Ahem. If I may . . . nobody but nobody connected to that broadcast wished for the squalid incursion of a scene straight out of a VIP Beverly Hills nightclub, where someone is always a line of coke or a shot of Ketel One away from starting a brawl. Like all spontaneous combustions, this one happened in the blink of an eye. One second it’s King of Hollywood Will Smith, glowing triumphantly. The next it’s insecure, incandescent cuckold Will Smith, ranting and swearing. Then it’s Will Smith making a simultaneously self-pitying and self-aggrandizing acceptance speech.

The Academy hates swearing. Even in the year 2022, it still strives for the pretense of wholesomeness—perhaps more than ever in the wake of #metoo. Harvey Weinstein had his hand in 341 nominations. It was at the Academy Awards that Meryl Streep—a three-time Oscar winner and 21-time nominee—stuck her nose up Weinstein’s ass by calling him ‘god.’
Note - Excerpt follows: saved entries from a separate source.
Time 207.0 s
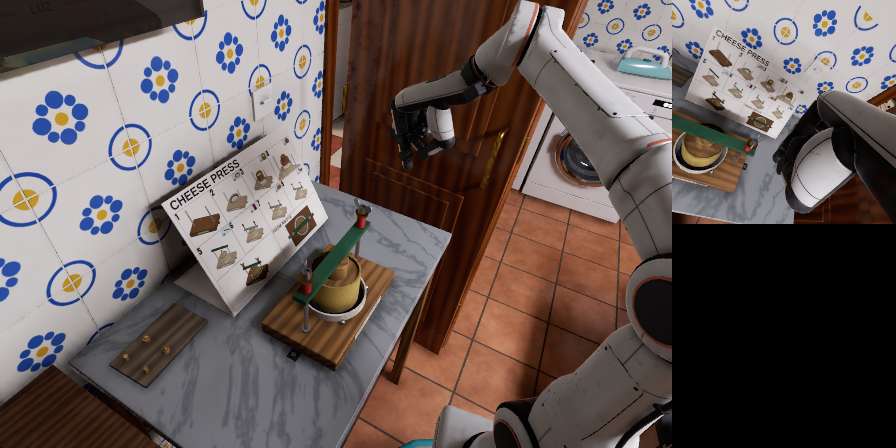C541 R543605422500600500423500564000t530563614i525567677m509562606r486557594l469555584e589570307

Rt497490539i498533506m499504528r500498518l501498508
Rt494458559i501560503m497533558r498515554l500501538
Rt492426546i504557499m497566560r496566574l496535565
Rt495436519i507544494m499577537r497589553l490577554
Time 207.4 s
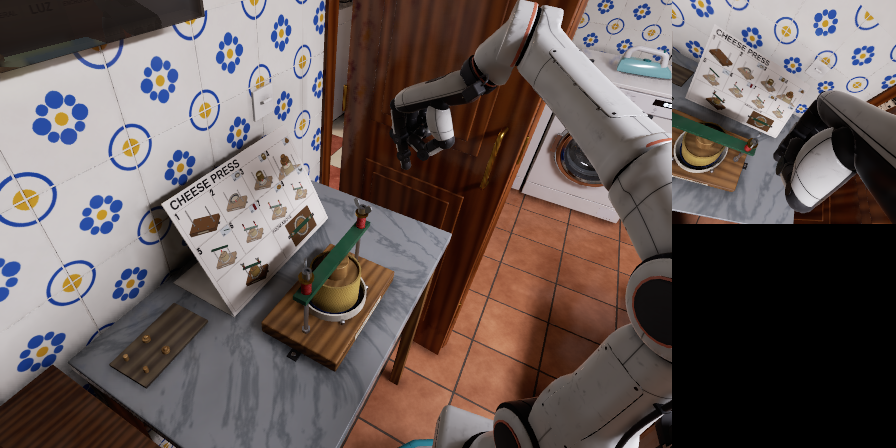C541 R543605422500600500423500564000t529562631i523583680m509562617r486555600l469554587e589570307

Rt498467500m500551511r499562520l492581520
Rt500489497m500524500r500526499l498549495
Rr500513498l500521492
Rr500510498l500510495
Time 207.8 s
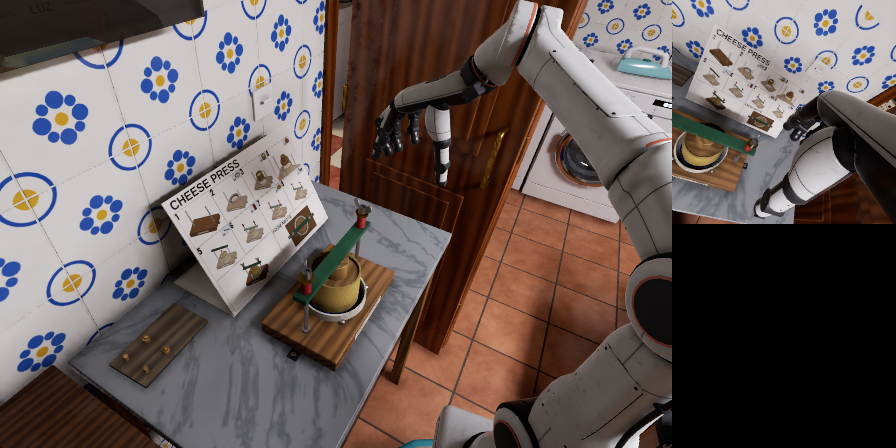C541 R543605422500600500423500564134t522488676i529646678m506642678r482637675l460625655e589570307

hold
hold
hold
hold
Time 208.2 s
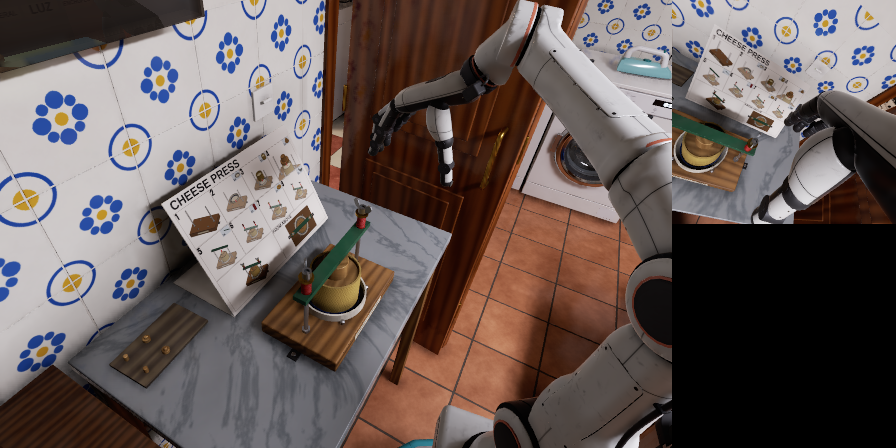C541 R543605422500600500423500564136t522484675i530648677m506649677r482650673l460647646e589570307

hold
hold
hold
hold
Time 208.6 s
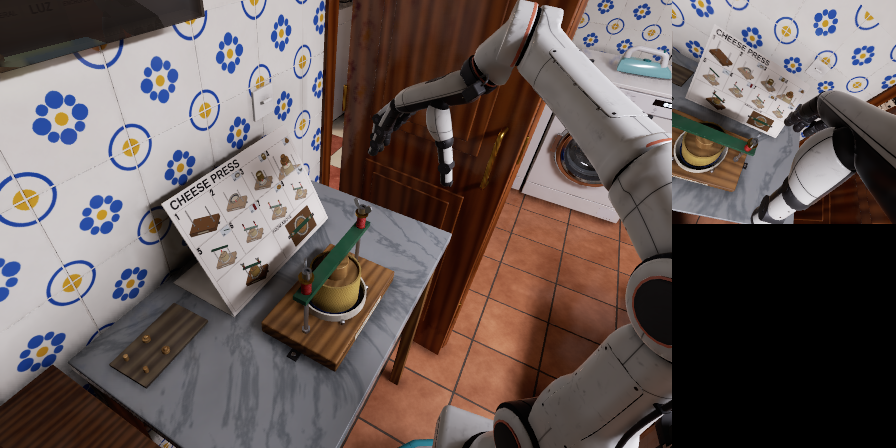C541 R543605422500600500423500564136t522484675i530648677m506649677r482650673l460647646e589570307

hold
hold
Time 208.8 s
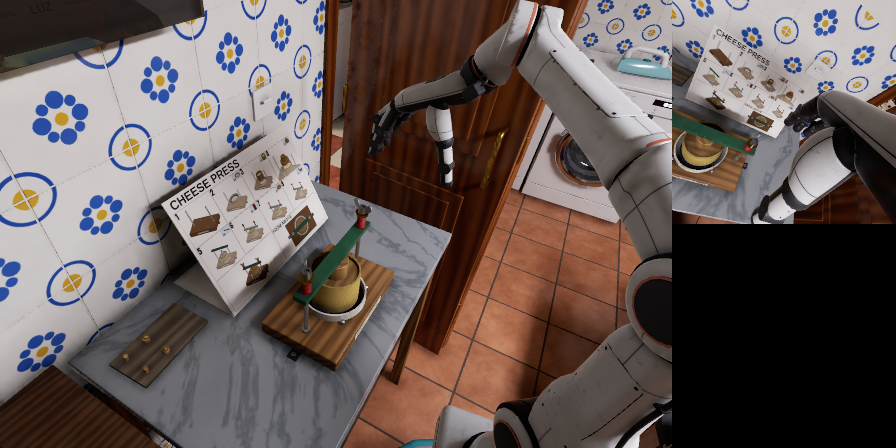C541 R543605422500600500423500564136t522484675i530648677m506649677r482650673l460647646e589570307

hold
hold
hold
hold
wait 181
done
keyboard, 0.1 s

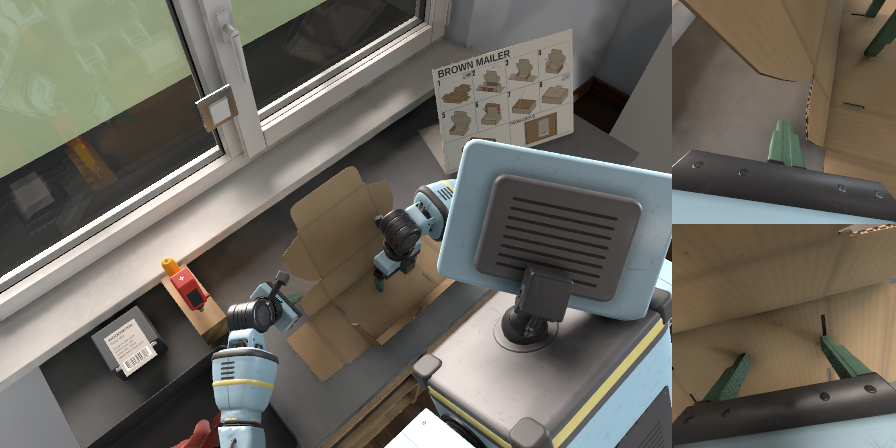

Like Sally Field, the Oscars long for us to like them. Why else would they keep pulling one rabbit after another out of their hat to please us—including promises to be less white, less political and less long. Yet they only manage to be less funny, which is why there’s a growing feeling of ‘burn it all down’ in the air during awards season.

Asked for comment on the Slap incident, Fran Liebowitz expressed bewilderment that the Oscars still exists, comparing it to watching a butter-churning contest. When the Academy announced it would ban Will Smith from attending the awards for ten years, Twitter’s hot take was basically will there be an Academy Awards in ten years? Also . . . hey Oscars. Millions of us have already imposed voluntary lifetime bans. On ourselves.

Some of us are rooting for the Oscars though—and not just for old time’s sake. They keep movie-makers on their toes, inspiring them to continue shooting for greatness. Without the Oscars, Hollywood has no reason to produce anything but sequels, remakes and board game adaptations. We’ll have one less reason to swear at the TV when a more deserving film gets picked over for some Oscar-baity crowd-pleaser.